Foxx Coker with Parents

2 Year Old Foxx Coker is reunited with his parents after being taken away at 2 months old. Image source Post and Courier.

SC parents work to reconnect with toddler son after child abuse probe pulled them apart

By Glenn Smith
Post and Courier

Excerpts:

Watching young Foxx Coker pad around his Johns Island home, clutching his favorite toy dog and dancing to the theme of SpongeBob SquarePants, his parents can’t help but think of all the little moments like this they have missed over the past two years.

His first steps. His first words. His first taste of solid food. Moments forever lost amid a swirl of accusations and heartache.

Foxx was just 2 months old when the state Department of Social Services whisked him away in May 2017 after a variety of broken bones in his body led to suspicions of child abuse. Then, a judge unexpectedly returned him to his parents Wednesday after a medical expert testified that the boy’s injuries resulted from a bone-weakening case of nutritional rickets, not physical abuse.

He’s already spent more time with them than he has since he was placed in protective custody and shuttled through a series of foster homes.
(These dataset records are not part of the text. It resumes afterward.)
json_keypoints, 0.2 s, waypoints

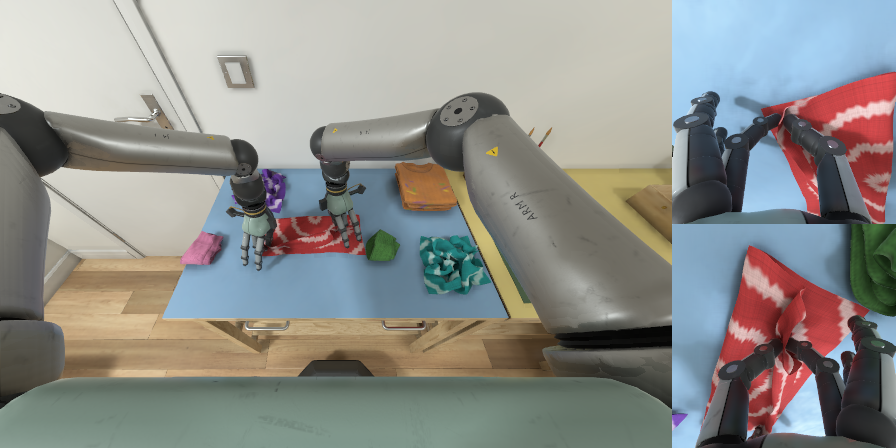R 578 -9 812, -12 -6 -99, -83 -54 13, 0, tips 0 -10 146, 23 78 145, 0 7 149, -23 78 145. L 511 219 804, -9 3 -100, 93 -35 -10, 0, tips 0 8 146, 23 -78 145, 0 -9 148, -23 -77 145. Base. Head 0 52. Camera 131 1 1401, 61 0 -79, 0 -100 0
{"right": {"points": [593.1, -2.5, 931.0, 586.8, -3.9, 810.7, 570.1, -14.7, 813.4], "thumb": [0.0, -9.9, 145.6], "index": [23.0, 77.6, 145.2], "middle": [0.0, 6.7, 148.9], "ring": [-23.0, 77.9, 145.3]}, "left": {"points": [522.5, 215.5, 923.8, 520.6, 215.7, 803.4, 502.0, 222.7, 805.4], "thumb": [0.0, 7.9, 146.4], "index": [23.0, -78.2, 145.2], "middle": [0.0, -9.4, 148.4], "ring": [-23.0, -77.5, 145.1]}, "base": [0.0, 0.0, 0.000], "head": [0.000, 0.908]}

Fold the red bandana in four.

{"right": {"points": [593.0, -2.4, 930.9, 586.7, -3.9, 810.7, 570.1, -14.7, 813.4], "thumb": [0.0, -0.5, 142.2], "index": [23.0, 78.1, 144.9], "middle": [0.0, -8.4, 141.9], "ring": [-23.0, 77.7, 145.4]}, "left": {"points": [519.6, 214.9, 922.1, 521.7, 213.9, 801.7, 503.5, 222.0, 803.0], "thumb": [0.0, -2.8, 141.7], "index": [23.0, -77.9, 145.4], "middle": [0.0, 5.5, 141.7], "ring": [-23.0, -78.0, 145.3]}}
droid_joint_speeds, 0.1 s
During that time, his parents were allowed to see Foxx for two hours each month in a DSS facility while case workers watched from behind two-way mirrors.

“He knew who we were,” said his father Joshua Coker. “But there is no way you can truly bond with someone in two hours a month.”

That’s just 24 hours in a year, he said. The equivalent of a single day.

They would watch as the foster parents’ car pulled away with Foxx inside after each visit. It was like the moment he’d been stripped from them was being played on an endless loop, his mother, Ashley Joyner, said.

“It’s been awful,” she said, shaking her head. “An absolute nightmare.”

The family’s long journey started, Joyner said, when she discovered her infant’s son left leg was swollen one day, though without signs of obvious bruising. They ended up at Medical University Hospital, where doctors informed them that Foxx had a leg fracture.

The medical staff didn’t mention at the time that X-rays had pinpointed several other fractures as well. But soon, DSS investigators arrived on the scene and began questioning Joyner and Coker about the injuries, the couple said.

They were caught off guard by the sudden scrutiny but were confident, they said, that authorities would realize their suspicions were misplaced. That didn’t happen. Foxx was soon placed in protective custody.

A few weeks later, Charleston County sheriff’s deputies moved in to arrest the couple on suspicion of child abuse after testing failed to pinpoint a medical condition that could have caused the injuries and doctors pointed to signs of possible trauma, according to arrest affidavits.

After news of the arrests broke, the couple received death threats over social media, Coker said. Joyner said anger, depression and stress set in, and she grew uncomfortable even venturing out to the grocery store.

Foxx had been their “miracle baby,” as Joyner, 27, had a medical condition that doctors said would prevent her from having a child. How could people think they would harm him, they wondered.